Patch x86-add-check-for-number-of-available-vectors-before-cpu-down.patch does not apply (enforce with -f)

# Oops, I need to fix diff addresses

(git)/home/ben/src/linux-3.2[linux-3.2.y]$ quilt push --fuzz=2
Applying patch x86-add-check-for-number-of-available-vectors-before-cpu-down.patch
can't find file to patch at input line 104
Perhaps you used the wrong -p or --strip option?

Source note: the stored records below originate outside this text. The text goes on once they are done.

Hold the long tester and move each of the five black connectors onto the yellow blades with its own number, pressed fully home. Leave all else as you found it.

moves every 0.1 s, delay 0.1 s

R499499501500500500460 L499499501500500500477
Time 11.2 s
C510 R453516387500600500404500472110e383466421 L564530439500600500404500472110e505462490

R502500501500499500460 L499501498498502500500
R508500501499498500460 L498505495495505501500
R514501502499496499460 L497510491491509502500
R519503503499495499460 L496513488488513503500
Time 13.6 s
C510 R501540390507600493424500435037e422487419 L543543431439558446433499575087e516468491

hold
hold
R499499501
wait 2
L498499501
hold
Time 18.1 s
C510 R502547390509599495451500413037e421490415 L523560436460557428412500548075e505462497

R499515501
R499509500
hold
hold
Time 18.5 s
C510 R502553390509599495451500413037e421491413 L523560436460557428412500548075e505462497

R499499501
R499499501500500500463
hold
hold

The text leading up to this was:
--------------------------
|From: Prarit Bhargava <prarit@redhat.com>
|Date: Mon, 13 Jan 2014 06:51:01 -0500
|Subject: x86: Add check for number of available vectors before CPU down
|
|commit da6139e49c7cb0f4251265cb5243b8d220adb48d upstream.
|
|Bugzilla: https://bugzilla.kernel.org/show_bug.cgi?id=64791
|
|When a cpu is downed on a system, the irqs on the cpu are assigned to
|other cpus.  It is possible, however, that when a cpu is downed there
|aren't enough free vectors on the remaining cpus to account for the
|vectors from the cpu that is being downed.
|
|This results in an interesting "overflow" condition where irqs are
|"assigned" to a CPU but are not handled.
|
|For example, when downing cpus on a 1-64 logical processor system:
|
|<snip>
|[  232.021745] smpboot: CPU 61 is now offline
|[  238.480275] smpboot: CPU 62 is now offline
|[  245.991080] ------------[ cut here ]------------
|[  245.996270] WARNING: CPU: 0 PID: 0 at net/sched/sch_generic.c:264 dev_watchdog+0x246/0x250()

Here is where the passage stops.